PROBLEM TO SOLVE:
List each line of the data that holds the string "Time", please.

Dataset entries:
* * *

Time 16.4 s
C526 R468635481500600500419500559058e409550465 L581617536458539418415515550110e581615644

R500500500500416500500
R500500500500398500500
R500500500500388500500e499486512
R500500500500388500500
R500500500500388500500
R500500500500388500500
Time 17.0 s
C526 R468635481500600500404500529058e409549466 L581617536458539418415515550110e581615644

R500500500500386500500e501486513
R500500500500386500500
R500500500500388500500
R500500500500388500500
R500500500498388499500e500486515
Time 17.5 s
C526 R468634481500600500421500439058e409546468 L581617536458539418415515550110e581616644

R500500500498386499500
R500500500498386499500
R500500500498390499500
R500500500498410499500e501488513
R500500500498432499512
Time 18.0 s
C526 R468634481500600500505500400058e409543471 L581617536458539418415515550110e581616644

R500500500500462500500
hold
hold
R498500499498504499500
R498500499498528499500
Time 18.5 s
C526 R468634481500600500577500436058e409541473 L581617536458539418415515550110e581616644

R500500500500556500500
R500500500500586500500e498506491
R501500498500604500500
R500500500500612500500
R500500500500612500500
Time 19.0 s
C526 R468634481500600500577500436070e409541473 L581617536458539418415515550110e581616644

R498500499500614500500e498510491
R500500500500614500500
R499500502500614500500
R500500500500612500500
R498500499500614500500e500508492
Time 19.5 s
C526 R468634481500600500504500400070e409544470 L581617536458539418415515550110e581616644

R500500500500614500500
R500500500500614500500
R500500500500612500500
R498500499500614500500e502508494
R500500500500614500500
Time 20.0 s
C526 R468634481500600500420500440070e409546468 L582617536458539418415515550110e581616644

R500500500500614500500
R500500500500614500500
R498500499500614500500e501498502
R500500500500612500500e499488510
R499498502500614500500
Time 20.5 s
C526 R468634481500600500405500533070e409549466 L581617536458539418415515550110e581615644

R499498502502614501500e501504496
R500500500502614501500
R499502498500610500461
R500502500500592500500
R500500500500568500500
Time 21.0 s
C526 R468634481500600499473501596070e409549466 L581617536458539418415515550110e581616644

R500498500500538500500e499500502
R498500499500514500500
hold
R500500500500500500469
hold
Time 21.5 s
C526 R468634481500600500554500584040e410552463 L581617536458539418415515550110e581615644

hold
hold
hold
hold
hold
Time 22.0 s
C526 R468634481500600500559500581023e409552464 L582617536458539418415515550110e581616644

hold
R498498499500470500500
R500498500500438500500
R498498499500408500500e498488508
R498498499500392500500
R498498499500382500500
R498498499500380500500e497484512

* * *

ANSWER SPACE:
Time 16.4 s
Time 17.0 s
Time 17.5 s
Time 18.0 s
Time 18.5 s
Time 19.0 s
Time 19.5 s
Time 20.0 s
Time 20.5 s
Time 21.0 s
Time 21.5 s
Time 22.0 s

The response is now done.